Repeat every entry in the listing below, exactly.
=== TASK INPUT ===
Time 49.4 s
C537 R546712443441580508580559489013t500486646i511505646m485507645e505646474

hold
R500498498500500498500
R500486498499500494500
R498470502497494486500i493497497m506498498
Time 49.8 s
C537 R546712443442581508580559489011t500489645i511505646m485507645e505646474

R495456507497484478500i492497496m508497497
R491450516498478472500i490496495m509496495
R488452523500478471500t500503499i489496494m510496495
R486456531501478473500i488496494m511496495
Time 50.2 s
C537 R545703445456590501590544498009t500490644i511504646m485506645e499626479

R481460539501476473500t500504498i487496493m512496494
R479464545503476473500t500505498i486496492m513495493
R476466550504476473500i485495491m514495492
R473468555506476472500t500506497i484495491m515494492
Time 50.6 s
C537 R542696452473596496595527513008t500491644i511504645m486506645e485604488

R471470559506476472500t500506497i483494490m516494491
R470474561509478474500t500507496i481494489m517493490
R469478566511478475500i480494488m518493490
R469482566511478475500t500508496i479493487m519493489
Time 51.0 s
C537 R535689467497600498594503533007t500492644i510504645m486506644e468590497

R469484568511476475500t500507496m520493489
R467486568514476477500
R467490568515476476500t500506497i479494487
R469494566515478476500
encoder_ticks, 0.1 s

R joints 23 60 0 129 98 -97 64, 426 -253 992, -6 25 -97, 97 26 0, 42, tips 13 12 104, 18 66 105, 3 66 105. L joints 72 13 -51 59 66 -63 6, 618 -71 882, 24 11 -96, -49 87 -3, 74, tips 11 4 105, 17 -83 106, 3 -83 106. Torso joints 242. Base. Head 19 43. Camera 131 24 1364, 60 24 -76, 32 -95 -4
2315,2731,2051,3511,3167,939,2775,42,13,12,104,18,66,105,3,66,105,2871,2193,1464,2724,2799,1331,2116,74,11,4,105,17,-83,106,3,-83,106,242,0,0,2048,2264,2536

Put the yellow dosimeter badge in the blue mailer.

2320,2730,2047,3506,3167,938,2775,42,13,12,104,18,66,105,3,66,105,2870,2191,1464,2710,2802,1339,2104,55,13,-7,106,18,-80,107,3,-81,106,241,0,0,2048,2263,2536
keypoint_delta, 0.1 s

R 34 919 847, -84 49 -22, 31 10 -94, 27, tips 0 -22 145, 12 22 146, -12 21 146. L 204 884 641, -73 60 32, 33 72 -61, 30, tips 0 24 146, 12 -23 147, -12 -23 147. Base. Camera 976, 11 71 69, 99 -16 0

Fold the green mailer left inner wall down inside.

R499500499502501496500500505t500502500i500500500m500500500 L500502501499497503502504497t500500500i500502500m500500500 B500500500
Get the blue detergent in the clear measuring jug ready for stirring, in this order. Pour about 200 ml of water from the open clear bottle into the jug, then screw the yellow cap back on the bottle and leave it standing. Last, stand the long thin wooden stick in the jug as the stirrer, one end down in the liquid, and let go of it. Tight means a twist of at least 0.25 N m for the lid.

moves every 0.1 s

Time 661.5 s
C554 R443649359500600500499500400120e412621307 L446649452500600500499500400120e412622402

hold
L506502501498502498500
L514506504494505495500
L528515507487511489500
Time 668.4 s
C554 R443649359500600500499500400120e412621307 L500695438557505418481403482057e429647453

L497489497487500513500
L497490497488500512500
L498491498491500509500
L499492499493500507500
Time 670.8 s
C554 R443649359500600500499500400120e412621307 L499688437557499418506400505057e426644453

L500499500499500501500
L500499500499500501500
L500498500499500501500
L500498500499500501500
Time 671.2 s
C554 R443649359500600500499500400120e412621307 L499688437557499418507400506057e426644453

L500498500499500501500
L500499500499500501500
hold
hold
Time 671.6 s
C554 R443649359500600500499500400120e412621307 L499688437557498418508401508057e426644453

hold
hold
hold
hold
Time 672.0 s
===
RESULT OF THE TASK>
Time 49.4 s
C537 R546712443441580508580559489013t500486646i511505646m485507645e505646474

hold
R500498498500500498500
R500486498499500494500
R498470502497494486500i493497497m506498498
Time 49.8 s
C537 R546712443442581508580559489011t500489645i511505646m485507645e505646474

R495456507497484478500i492497496m508497497
R491450516498478472500i490496495m509496495
R488452523500478471500t500503499i489496494m510496495
R486456531501478473500i488496494m511496495
Time 50.2 s
C537 R545703445456590501590544498009t500490644i511504646m485506645e499626479

R481460539501476473500t500504498i487496493m512496494
R479464545503476473500t500505498i486496492m513495493
R476466550504476473500i485495491m514495492
R473468555506476472500t500506497i484495491m515494492
Time 50.6 s
C537 R542696452473596496595527513008t500491644i511504645m486506645e485604488

R471470559506476472500t500506497i483494490m516494491
R470474561509478474500t500507496i481494489m517493490
R469478566511478475500i480494488m518493490
R469482566511478475500t500508496i479493487m519493489
Time 51.0 s
C537 R535689467497600498594503533007t500492644i510504645m486506644e468590497

R469484568511476475500t500507496m520493489
R467486568514476477500
R467490568515476476500t500506497i479494487
R469494566515478476500
encoder_ticks, 0.1 s

R joints 23 60 0 129 98 -97 64, 426 -253 992, -6 25 -97, 97 26 0, 42, tips 13 12 104, 18 66 105, 3 66 105. L joints 72 13 -51 59 66 -63 6, 618 -71 882, 24 11 -96, -49 87 -3, 74, tips 11 4 105, 17 -83 106, 3 -83 106. Torso joints 242. Base. Head 19 43. Camera 131 24 1364, 60 24 -76, 32 -95 -4
2315,2731,2051,3511,3167,939,2775,42,13,12,104,18,66,105,3,66,105,2871,2193,1464,2724,2799,1331,2116,74,11,4,105,17,-83,106,3,-83,106,242,0,0,2048,2264,2536

Put the yellow dosimeter badge in the blue mailer.

2320,2730,2047,3506,3167,938,2775,42,13,12,104,18,66,105,3,66,105,2870,2191,1464,2710,2802,1339,2104,55,13,-7,106,18,-80,107,3,-81,106,241,0,0,2048,2263,2536
keypoint_delta, 0.1 s

R 34 919 847, -84 49 -22, 31 10 -94, 27, tips 0 -22 145, 12 22 146, -12 21 146. L 204 884 641, -73 60 32, 33 72 -61, 30, tips 0 24 146, 12 -23 147, -12 -23 147. Base. Camera 976, 11 71 69, 99 -16 0

Fold the green mailer left inner wall down inside.

R499500499502501496500500505t500502500i500500500m500500500 L500502501499497503502504497t500500500i500502500m500500500 B500500500
Get the blue detergent in the clear measuring jug ready for stirring, in this order. Pour about 200 ml of water from the open clear bottle into the jug, then screw the yellow cap back on the bottle and leave it standing. Last, stand the long thin wooden stick in the jug as the stirrer, one end down in the liquid, and let go of it. Tight means a twist of at least 0.25 N m for the lid.

moves every 0.1 s

Time 661.5 s
C554 R443649359500600500499500400120e412621307 L446649452500600500499500400120e412622402

hold
L506502501498502498500
L514506504494505495500
L528515507487511489500
Time 668.4 s
C554 R443649359500600500499500400120e412621307 L500695438557505418481403482057e429647453

L497489497487500513500
L497490497488500512500
L498491498491500509500
L499492499493500507500
Time 670.8 s
C554 R443649359500600500499500400120e412621307 L499688437557499418506400505057e426644453

L500499500499500501500
L500499500499500501500
L500498500499500501500
L500498500499500501500
Time 671.2 s
C554 R443649359500600500499500400120e412621307 L499688437557499418507400506057e426644453

L500498500499500501500
L500499500499500501500
hold
hold
Time 671.6 s
C554 R443649359500600500499500400120e412621307 L499688437557498418508401508057e426644453

hold
hold
hold
hold
Time 672.0 s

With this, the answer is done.